Para o professor Nunes, há que se separar, na análise, uma pauta socialmente conservadora de uma defesa de políticas mais à direita, com privatizações e críticas aos programas sociais. No caso das primeiras, que inclui bandeiras como a redução da maioridade penal por exemplo, há alimentação ativa "em programas de rádio e TV, igrejas", diz ele.

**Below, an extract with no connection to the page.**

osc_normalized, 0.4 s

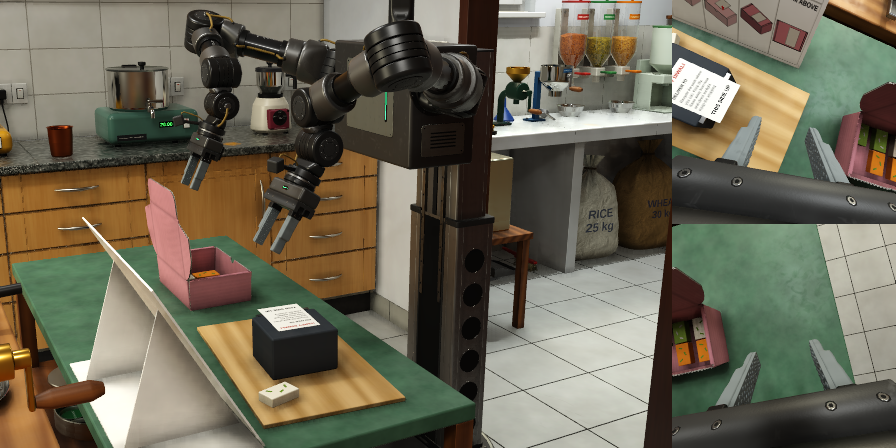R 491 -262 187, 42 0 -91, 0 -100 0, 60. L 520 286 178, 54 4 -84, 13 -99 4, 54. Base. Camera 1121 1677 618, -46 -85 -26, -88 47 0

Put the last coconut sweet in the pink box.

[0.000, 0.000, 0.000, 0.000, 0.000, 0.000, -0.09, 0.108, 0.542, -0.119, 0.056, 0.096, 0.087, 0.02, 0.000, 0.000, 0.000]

"Não é que essas pessoas tenham subitamente se descoberto a favor do estado mínimo e das privatizações. Mas elas estão sentindo uma série de coisas, que vão da deterioração do quadro econômico à frustração cotidiana com os serviços públicos e com a insularidade do sistema político, e há uma narrativa vaga que diz para eles: 'o nome disso que vocês estão sentindo é corrupção, é PT etc.'", escreveu Rodrigo Nunes.
O escândalo da Lava Jato, os problemas de gestão na Petrobras combinados com alta de preços e impostos são combustível para o quadro. "Essa narrativa oferece não só a perspectiva de uma gratificação imediata [...] como a possibilidade de uma vez mais estar participando de algo coletivo, de sentir novamente aquela sensação de pertencer a uma força maior, capaz de meter medo nas autoridades."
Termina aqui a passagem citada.